In 2003, writer Mark H. Walker reported that the game "didn't sell". He placed its sales at "a few tens of thousands of copies".

Aggregate score
| Aggregator | Score |
|---|---|
| Metacritic | 86/100 |

Review scores
| Publication | Score |
|---|---|
| AllGame | 4/5 |
| CNET Gamecenter | 9/10 |
| Computer Games Strategy Plus | 4.5/5 |
| Computer Gaming World | 4/5 |
| Eurogamer | 9/10 |
| GamePro | 4.5/5 |
| GameRevolution | A− |
| GameSpot | 8.5/10 |
| GameSpy | 90% |
| GameZone | 8/10 |
| IGN | 8.6/10 |
| Next Generation | 3/5 |
| PC Gamer (US) | 85% |

==Legacy==
Following its release in 2000, Sierra announced in August of that same year, that an expansion pack called Ground Control: Dark Conspiracy, was being developed by both Massive Entertainment and High Voltage Software, which was released a few months later in October. The expansion continued the original storyline by focusing on Sarah Parker in the aftermath of the conflict, introducing a brand new campaign of 15 new missions and a new faction called the Phoenix Mercenaries who came with unique units and specialised in using incendiary-based weaponry and abilities. In addition, it also included some new units to existing factions, additional terrain types, new multiplayer maps, and fully rendered cutscenes that didn't use the in-game engine. The following year, both the expansion and the main game were bundled together in a pack, entitled Ground Control Anthology.

In 2004, a sequel titled Ground Control II: Operation Exodus was developed by Massive and released by Vivendi. While the sequel featured improvements and updates to the game's graphical engine and story, it also brought about faster-paced game mechanics that were more in line with contemporary real-time strategy games. In addition, a new game mechanic was introduced in the form of an economy system tied which gave players points to spend on fielding new unit and calling in support weapons for one of the game's factions, when destroying enemies and gaining control of control points, another game mechanic that was also introduced. Prior to its release, Vivendi released Ground Control to the public as freeware, as a promotion for the sequel's release.

In 2008, Vivendi retained ownership of the Ground Control franchise, shortly after its merger with Activision Blizzard led to Massive Entertainment being sold to Ubisoft in November, until July 2009 when they sold the franchise over to Rebellion Developments who revealed the plans to release a new game for the series, although no official news since then has confirmed that a sequel is being developed.
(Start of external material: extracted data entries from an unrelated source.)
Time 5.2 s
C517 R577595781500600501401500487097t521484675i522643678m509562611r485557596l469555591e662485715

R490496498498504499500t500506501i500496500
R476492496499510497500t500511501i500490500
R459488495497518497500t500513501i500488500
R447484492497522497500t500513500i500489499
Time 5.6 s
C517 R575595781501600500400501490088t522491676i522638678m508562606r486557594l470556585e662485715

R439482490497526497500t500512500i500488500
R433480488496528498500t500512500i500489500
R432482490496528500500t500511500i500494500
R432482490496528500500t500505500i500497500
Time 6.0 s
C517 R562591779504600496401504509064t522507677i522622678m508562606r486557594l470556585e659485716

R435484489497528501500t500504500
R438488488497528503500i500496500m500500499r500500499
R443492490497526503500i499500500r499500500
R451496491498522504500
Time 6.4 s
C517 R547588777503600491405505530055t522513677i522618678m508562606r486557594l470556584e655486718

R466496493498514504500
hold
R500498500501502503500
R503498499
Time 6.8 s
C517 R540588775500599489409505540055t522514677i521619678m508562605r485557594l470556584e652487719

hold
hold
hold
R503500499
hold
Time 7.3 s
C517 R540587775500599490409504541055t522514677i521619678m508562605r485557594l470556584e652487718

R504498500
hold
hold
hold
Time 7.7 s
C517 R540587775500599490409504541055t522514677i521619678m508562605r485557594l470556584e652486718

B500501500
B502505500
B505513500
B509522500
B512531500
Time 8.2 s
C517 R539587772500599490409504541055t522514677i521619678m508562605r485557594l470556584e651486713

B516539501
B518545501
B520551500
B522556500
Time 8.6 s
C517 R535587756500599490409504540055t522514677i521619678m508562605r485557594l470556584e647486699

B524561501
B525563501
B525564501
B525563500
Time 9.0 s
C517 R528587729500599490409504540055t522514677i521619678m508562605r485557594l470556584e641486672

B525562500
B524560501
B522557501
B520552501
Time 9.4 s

In 2009, both Ground Control Anthology and Ground Control II were re-released by the digital distributor GOG.com, while Rebellion re-released both titles onto Steam in 2015.

In 2017, an unofficial second expansion developed by the player community was released called Ground Control: The Aftermath, which picks up where Ground Control: Dark Conspiracy left off. It bridges the gap in the story between Ground Control: Dark Conspiracy and Ground Control II: Operation Exodus, featuring 18 new missions. Despite being an unofficial mod, The Aftermath provides a quality of gameplay similar to that of the official releases with its storyline, mission design, voice dialogue, and overall atmosphere.